Use Lacework's Resource Explorer
The resource explorer presents an overview of the resources in your integrated cloud environments. The resource explorer features trends across your cloud environment, such as the number of total resources as well as the resources over time. It lists the resources identified by Lacework, enabling you to keep track of all of your resources with daily data collection.
To access the resource explorer, log in to the Lacework Console and click Resource Explorer.
Search and Filter
The resource explorer includes multiple filters, as well as a search field to further refine your list of resources. You can use the * wildcard character for flexible pattern matching. For example, to search for any resource that includes the name of an S3 bucket, such as my_s3, search for *my_s3*.
Filter Resources by Date and Time Range
At the top of the page, you'll find date/time range and parameter filters.
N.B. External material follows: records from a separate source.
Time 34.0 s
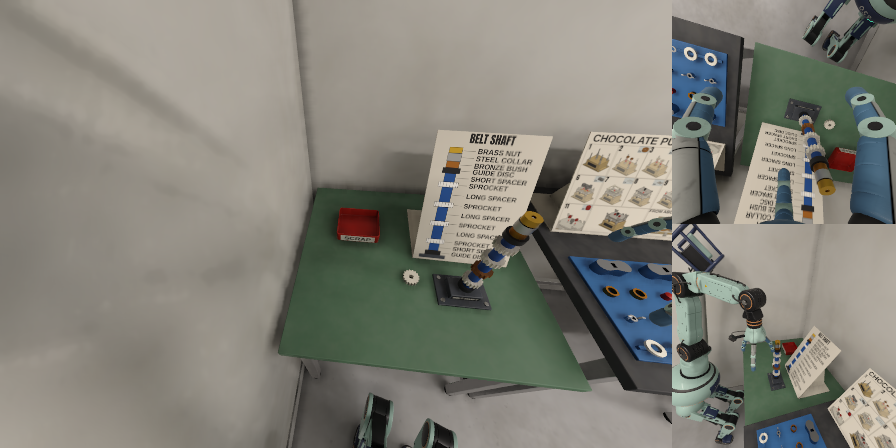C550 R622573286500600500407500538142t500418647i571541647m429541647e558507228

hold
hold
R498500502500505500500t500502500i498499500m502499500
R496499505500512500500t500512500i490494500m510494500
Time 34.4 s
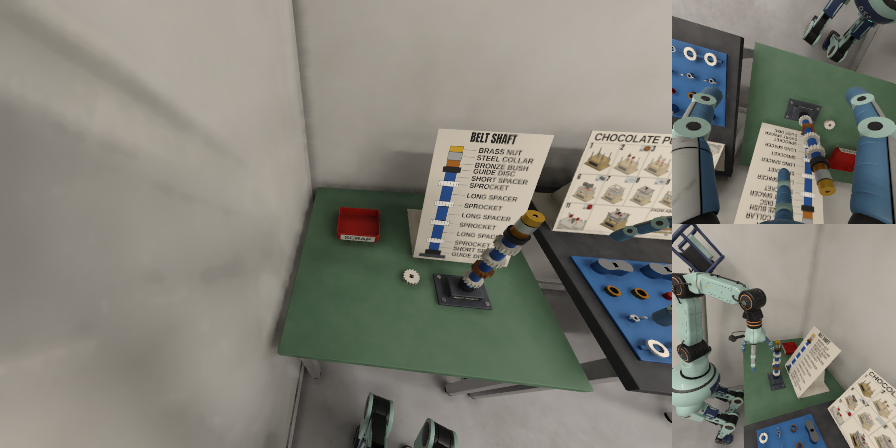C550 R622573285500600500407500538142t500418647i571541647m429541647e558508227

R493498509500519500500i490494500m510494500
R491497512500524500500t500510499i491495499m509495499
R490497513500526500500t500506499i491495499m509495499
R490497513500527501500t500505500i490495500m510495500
The Date range icon offers preset options for displaying resources based on their last collection date:
- Latest week
- Latest month
- Custom
Click Custom to select the start and end date/time manually.
All collection timestamps are in local time.
The number of alerts shown corresponds to the latest date in the time range that the resource were collected. For example, if you set the date and time range to Monday through Friday, and the resource was found in the first 4 days, we would show the finding for Thursday.
Alerts reset with each daily scan for resources. Therefore, if there were no alerts on Thursday, you would see 0 alerts even if there were alerts on Monday and Tuesday.
Available Filters
Preset filter groups let you quickly refine the list of resources. For example, to explore resources from the us-east-1, you can select the corresponding filter from the Region dropdown.
Available filter groups include:
|
|
Resource List
The resource list shows all resources collected by Lacework in the selected time range that meet filter or search criteria you have specified, if any.
For each resource, the list shows the name of the resource, its IP addresses, type, organization, and more.
Every resource collected in Lacework also has a unique resource identifier. It may be helpful to understand how Lacework derives this identifier for various types of resources, depending on the cloud type:
For Azure resources, Lacework uses the Azure resource ID as the resource identifier.
For Google Cloud, Lacework uses the full resource name.
For AWS, if the resource has an ARN, Lacework uses the ARN value as the resource identifier. If a resource does not have an ARN in AWS, Lacework creates an URN to use as the resource identifier for it. Identifiers created by Lacework are distinguished by the
urn:lacework:awsprefix.An example of such a resource identifier is as follows:
urn:lacework:aws:aws:rds:us-east-2:991966387703:db-parameter/default.aurora-postgresql14:apg_enable_correlated_any_transform
It is important to note that such URNs were generated for an existing cloud resource or artifact by Lacework, in the absence of an ARN.
Composite Severity
Composite Severity is currently in preview and only available to select Lacework customers.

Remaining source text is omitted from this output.